A Comparison in Prevalence of Helicobacter pylori in the Gingival Crevicular Fluid from Subjects with Periodontitis and Healthy Individuals using Polymerase Chain Reaction

Mohammad Reza Salehi 1, Mohammad Shah Aboei 2, Narges Naghsh 3, Samira Hajisadeghi 4,*, Ebrahim Ajami 5
PMCID: PMC3935556  PMID: 24578823

Abstract

Background and aims. The high prevalence of Helicobacter pylori among the microorganisms isolated from the oral environment brings up the question of whether oral cavity acts as a reservoir for this bacterium. The aim of the present study was to determine and compare the prevalence of H. pylori in gingival crevicular fluid (GCF) of patients with chronic periodontitis (CP) as an infectious disease and healthy subjects using polymerase chain reaction (PCR).

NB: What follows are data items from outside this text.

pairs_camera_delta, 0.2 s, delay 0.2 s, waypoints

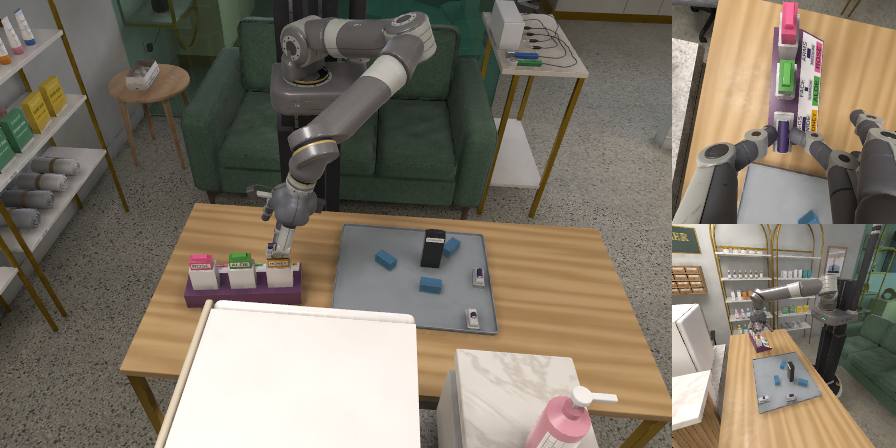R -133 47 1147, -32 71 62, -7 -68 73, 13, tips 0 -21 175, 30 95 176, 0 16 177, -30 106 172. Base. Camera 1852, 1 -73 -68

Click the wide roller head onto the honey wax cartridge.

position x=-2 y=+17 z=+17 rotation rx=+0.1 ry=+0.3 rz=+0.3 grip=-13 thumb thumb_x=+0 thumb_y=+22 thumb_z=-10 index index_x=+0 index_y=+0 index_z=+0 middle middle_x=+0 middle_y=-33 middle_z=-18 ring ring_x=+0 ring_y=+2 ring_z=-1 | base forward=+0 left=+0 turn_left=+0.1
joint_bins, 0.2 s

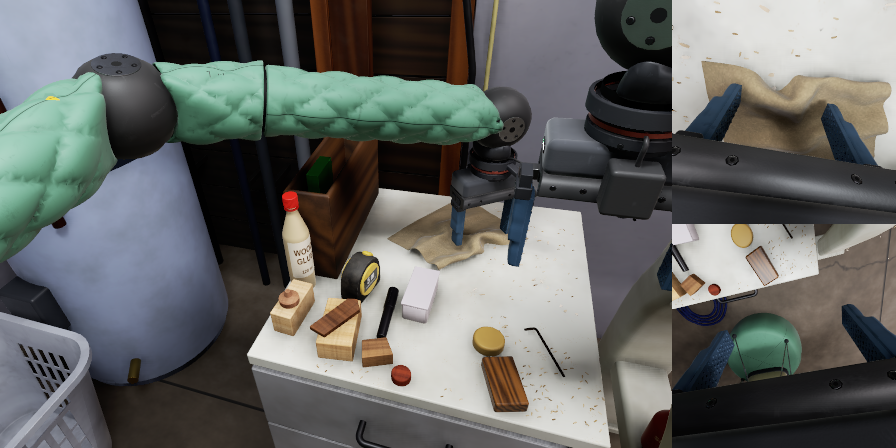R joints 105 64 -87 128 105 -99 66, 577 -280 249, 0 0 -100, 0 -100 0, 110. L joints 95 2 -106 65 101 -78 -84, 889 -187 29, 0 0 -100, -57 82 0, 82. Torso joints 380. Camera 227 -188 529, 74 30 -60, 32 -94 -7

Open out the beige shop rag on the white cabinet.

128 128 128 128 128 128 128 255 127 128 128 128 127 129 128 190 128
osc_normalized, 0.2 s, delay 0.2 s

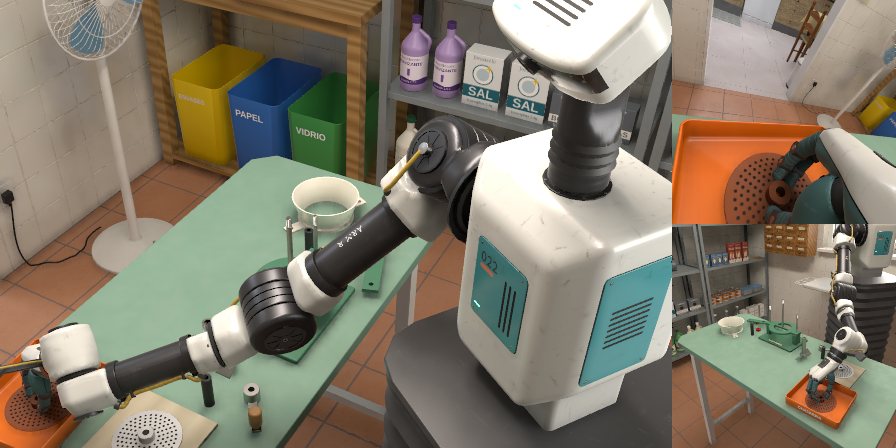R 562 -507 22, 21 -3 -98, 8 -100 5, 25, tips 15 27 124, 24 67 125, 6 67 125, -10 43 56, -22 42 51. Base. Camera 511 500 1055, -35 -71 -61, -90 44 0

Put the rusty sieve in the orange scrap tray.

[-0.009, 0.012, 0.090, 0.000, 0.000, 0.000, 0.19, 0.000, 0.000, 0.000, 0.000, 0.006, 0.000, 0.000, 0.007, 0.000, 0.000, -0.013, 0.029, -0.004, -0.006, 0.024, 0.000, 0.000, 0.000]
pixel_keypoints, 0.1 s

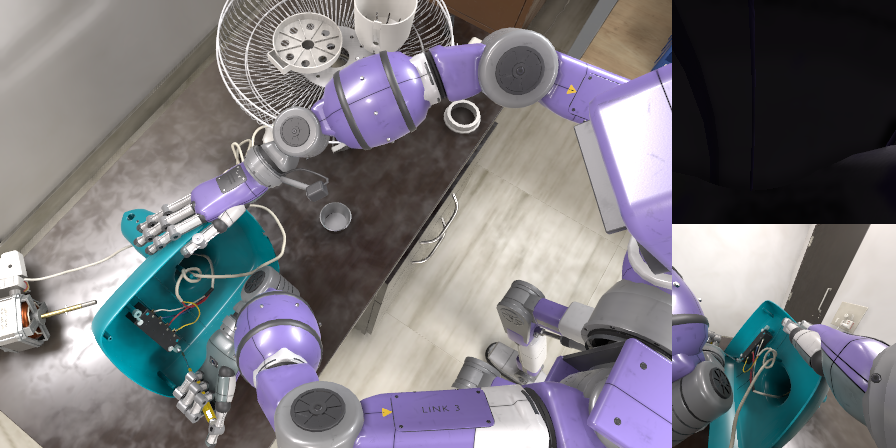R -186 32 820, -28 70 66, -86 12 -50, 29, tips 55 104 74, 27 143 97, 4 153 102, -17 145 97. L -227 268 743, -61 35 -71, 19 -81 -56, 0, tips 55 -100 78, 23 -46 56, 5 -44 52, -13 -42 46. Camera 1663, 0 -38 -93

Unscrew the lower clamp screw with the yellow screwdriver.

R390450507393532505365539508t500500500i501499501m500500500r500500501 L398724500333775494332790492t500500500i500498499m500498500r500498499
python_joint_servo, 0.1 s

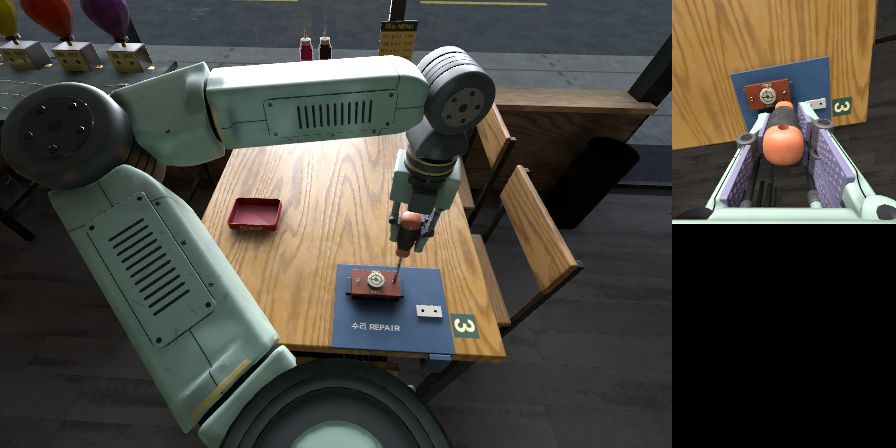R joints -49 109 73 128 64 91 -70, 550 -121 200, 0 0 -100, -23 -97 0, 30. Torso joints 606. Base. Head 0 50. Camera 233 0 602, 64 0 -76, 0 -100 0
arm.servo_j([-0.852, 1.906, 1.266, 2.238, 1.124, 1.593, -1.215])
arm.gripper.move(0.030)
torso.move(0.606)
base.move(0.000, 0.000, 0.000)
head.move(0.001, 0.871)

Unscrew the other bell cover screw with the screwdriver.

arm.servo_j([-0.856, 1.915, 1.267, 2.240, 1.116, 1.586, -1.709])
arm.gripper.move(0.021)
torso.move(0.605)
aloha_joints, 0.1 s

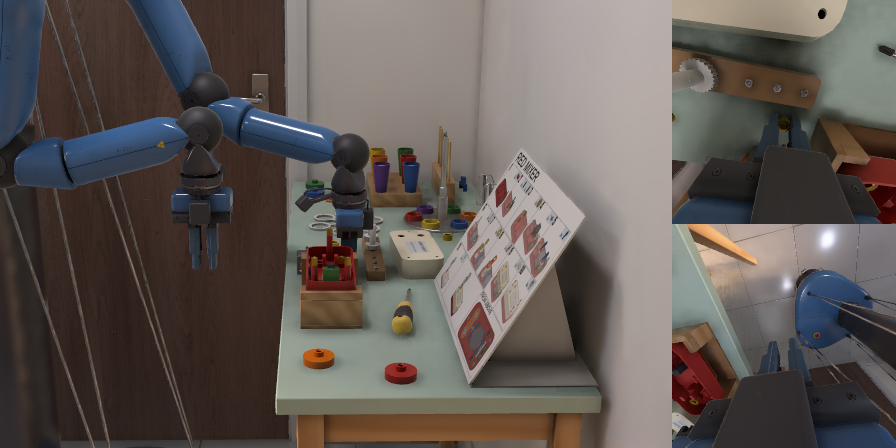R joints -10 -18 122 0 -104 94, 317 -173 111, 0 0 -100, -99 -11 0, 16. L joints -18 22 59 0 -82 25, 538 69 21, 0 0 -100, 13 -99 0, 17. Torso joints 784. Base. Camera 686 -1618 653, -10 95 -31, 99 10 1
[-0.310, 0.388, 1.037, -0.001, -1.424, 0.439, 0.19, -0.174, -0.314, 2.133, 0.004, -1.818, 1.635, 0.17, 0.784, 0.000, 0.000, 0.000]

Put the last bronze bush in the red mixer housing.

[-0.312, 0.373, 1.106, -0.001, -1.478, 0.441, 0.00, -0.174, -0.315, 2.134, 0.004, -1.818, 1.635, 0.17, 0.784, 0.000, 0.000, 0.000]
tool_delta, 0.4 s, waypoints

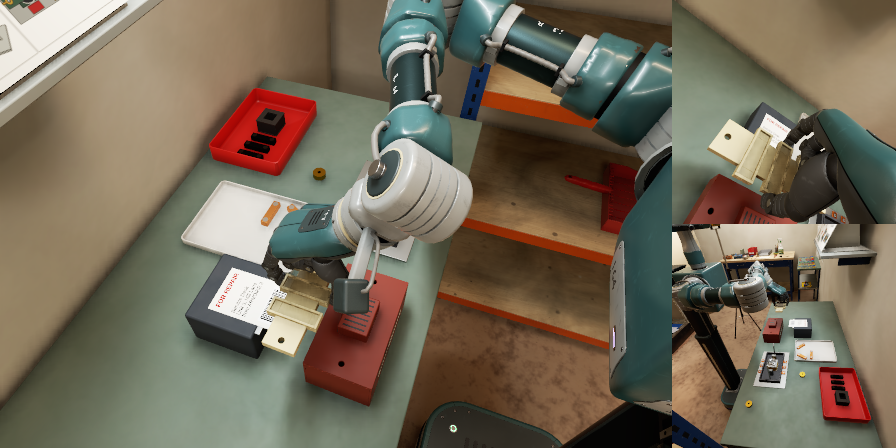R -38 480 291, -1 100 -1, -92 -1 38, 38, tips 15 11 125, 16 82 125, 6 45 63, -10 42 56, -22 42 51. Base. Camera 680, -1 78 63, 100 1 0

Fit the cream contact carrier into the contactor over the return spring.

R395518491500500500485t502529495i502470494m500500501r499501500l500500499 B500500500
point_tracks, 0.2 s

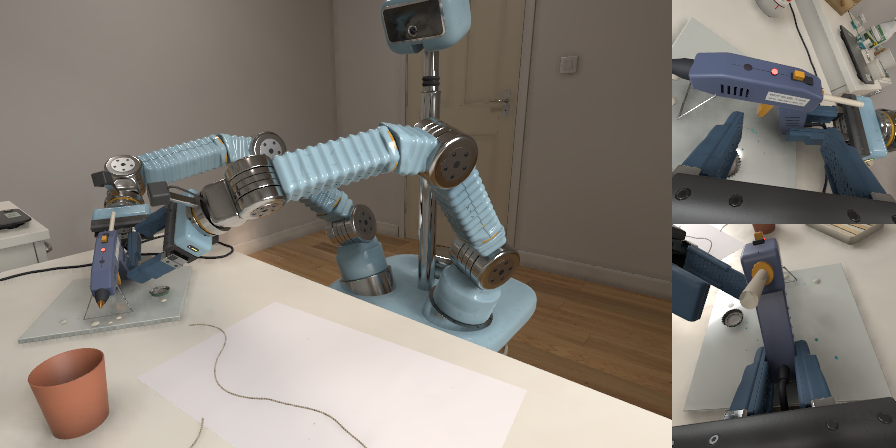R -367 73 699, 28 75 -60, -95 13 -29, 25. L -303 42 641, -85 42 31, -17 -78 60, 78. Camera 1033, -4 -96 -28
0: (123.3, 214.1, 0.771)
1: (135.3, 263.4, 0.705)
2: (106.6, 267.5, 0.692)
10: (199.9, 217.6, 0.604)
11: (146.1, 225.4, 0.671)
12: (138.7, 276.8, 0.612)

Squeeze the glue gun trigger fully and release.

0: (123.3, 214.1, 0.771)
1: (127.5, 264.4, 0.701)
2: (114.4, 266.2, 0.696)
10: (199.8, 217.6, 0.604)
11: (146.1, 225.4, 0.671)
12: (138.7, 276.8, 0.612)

Materials and methods. Periodontal examination was performed for all participants. Two sterilized paper points were inserted to the maximum depth of the periodontal pockets of selected teeth. The presence of H. pylori was determined by PCR. In the CP group, the severity of disease was defined as moderate or severe. Further, the frequency of Helicobacter pylori in GCF of each category, and the association between the presence of Helicobacter pylori in GCF and periodontitis were determined.

Results. There was no statistically significant association between CP and the presence of H. pylori in the GCF (P = 0.62), there was no significant correlation between the presence of H. pylori in the GCF and gender of the subjects (P = 0.28 in CP group and P = 0.25 in control group), and there was no significant correlation between the presence of H. pylori in the GCF and severity of periodontitis (P = 0.20).

Conclusion. Oral cavity acts as a reservoir for H. pylori; however, the results do not show that H. pylori is involved in periodontal disease.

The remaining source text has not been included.